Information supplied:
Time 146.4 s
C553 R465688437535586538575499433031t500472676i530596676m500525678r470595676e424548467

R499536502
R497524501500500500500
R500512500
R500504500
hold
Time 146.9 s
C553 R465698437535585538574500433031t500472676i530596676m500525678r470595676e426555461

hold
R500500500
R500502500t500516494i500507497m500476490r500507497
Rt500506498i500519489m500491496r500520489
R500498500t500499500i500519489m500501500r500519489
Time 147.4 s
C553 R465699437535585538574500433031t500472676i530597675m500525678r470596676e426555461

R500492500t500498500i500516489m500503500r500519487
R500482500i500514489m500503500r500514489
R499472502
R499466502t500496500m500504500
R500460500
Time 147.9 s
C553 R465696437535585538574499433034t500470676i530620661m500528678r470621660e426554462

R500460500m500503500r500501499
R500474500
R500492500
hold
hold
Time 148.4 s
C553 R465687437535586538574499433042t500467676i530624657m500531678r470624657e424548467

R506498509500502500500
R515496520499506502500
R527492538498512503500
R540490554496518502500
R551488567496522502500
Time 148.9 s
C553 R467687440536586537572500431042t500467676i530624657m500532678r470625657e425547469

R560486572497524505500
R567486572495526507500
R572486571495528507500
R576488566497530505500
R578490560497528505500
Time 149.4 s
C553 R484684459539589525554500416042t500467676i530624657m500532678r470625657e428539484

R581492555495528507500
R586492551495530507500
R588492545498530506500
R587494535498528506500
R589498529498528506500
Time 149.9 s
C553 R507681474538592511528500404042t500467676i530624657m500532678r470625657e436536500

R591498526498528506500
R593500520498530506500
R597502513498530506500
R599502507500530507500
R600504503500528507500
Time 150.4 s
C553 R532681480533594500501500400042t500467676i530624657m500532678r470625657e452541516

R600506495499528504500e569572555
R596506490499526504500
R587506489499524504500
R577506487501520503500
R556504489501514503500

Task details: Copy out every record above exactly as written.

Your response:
Time 146.4 s
C553 R465688437535586538575499433031t500472676i530596676m500525678r470595676e424548467

R499536502
R497524501500500500500
R500512500
R500504500
hold
Time 146.9 s
C553 R465698437535585538574500433031t500472676i530596676m500525678r470595676e426555461

hold
R500500500
R500502500t500516494i500507497m500476490r500507497
Rt500506498i500519489m500491496r500520489
R500498500t500499500i500519489m500501500r500519489
Time 147.4 s
C553 R465699437535585538574500433031t500472676i530597675m500525678r470596676e426555461

R500492500t500498500i500516489m500503500r500519487
R500482500i500514489m500503500r500514489
R499472502
R499466502t500496500m500504500
R500460500
Time 147.9 s
C553 R465696437535585538574499433034t500470676i530620661m500528678r470621660e426554462

R500460500m500503500r500501499
R500474500
R500492500
hold
hold
Time 148.4 s
C553 R465687437535586538574499433042t500467676i530624657m500531678r470624657e424548467

R506498509500502500500
R515496520499506502500
R527492538498512503500
R540490554496518502500
R551488567496522502500
Time 148.9 s
C553 R467687440536586537572500431042t500467676i530624657m500532678r470625657e425547469

R560486572497524505500
R567486572495526507500
R572486571495528507500
R576488566497530505500
R578490560497528505500
Time 149.4 s
C553 R484684459539589525554500416042t500467676i530624657m500532678r470625657e428539484

R581492555495528507500
R586492551495530507500
R588492545498530506500
R587494535498528506500
R589498529498528506500
Time 149.9 s
C553 R507681474538592511528500404042t500467676i530624657m500532678r470625657e436536500

R591498526498528506500
R593500520498530506500
R597502513498530506500
R599502507500530507500
R600504503500528507500
Time 150.4 s
C553 R532681480533594500501500400042t500467676i530624657m500532678r470625657e452541516

R600506495499528504500e569572555
R596506490499526504500
R587506489499524504500
R577506487501520503500
R556504489501514503500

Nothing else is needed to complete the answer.